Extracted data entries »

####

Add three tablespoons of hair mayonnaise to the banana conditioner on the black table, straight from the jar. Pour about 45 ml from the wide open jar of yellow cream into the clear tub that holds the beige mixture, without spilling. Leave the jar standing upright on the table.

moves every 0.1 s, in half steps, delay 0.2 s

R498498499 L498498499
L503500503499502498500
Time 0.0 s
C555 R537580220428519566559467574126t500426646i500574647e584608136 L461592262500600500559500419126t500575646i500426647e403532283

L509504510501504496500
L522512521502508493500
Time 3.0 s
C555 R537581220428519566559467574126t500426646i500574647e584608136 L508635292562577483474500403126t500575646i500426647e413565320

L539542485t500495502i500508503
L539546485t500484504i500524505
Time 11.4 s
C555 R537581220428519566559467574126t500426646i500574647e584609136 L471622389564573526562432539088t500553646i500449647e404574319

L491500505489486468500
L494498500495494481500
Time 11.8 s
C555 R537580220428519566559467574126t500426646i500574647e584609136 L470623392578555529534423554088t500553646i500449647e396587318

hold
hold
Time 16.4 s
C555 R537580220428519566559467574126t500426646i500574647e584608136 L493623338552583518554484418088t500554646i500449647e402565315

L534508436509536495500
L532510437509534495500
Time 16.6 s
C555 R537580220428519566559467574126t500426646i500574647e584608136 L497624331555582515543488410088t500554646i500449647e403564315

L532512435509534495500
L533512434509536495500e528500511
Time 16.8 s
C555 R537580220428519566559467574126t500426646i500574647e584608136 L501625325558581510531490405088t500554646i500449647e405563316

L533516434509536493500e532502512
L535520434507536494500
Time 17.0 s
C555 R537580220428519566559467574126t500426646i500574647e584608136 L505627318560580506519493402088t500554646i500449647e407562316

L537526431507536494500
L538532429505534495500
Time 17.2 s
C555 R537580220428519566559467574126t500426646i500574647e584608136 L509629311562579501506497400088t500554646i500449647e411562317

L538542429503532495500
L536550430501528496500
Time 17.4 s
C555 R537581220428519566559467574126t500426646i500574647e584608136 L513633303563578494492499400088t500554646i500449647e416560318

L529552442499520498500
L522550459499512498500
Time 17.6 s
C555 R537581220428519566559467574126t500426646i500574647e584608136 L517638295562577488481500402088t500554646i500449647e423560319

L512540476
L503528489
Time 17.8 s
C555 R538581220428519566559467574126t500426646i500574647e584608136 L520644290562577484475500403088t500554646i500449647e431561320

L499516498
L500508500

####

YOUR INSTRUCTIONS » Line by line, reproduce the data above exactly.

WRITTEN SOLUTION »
Add three tablespoons of hair mayonnaise to the banana conditioner on the black table, straight from the jar. Pour about 45 ml from the wide open jar of yellow cream into the clear tub that holds the beige mixture, without spilling. Leave the jar standing upright on the table.

moves every 0.1 s, in half steps, delay 0.2 s

R498498499 L498498499
L503500503499502498500
Time 0.0 s
C555 R537580220428519566559467574126t500426646i500574647e584608136 L461592262500600500559500419126t500575646i500426647e403532283

L509504510501504496500
L522512521502508493500
Time 3.0 s
C555 R537581220428519566559467574126t500426646i500574647e584608136 L508635292562577483474500403126t500575646i500426647e413565320

L539542485t500495502i500508503
L539546485t500484504i500524505
Time 11.4 s
C555 R537581220428519566559467574126t500426646i500574647e584609136 L471622389564573526562432539088t500553646i500449647e404574319

L491500505489486468500
L494498500495494481500
Time 11.8 s
C555 R537580220428519566559467574126t500426646i500574647e584609136 L470623392578555529534423554088t500553646i500449647e396587318

hold
hold
Time 16.4 s
C555 R537580220428519566559467574126t500426646i500574647e584608136 L493623338552583518554484418088t500554646i500449647e402565315

L534508436509536495500
L532510437509534495500
Time 16.6 s
C555 R537580220428519566559467574126t500426646i500574647e584608136 L497624331555582515543488410088t500554646i500449647e403564315

L532512435509534495500
L533512434509536495500e528500511
Time 16.8 s
C555 R537580220428519566559467574126t500426646i500574647e584608136 L501625325558581510531490405088t500554646i500449647e405563316

L533516434509536493500e532502512
L535520434507536494500
Time 17.0 s
C555 R537580220428519566559467574126t500426646i500574647e584608136 L505627318560580506519493402088t500554646i500449647e407562316

L537526431507536494500
L538532429505534495500
Time 17.2 s
C555 R537580220428519566559467574126t500426646i500574647e584608136 L509629311562579501506497400088t500554646i500449647e411562317

L538542429503532495500
L536550430501528496500
Time 17.4 s
C555 R537581220428519566559467574126t500426646i500574647e584608136 L513633303563578494492499400088t500554646i500449647e416560318

L529552442499520498500
L522550459499512498500
Time 17.6 s
C555 R537581220428519566559467574126t500426646i500574647e584608136 L517638295562577488481500402088t500554646i500449647e423560319

L512540476
L503528489
Time 17.8 s
C555 R538581220428519566559467574126t500426646i500574647e584608136 L520644290562577484475500403088t500554646i500449647e431561320

L499516498
L500508500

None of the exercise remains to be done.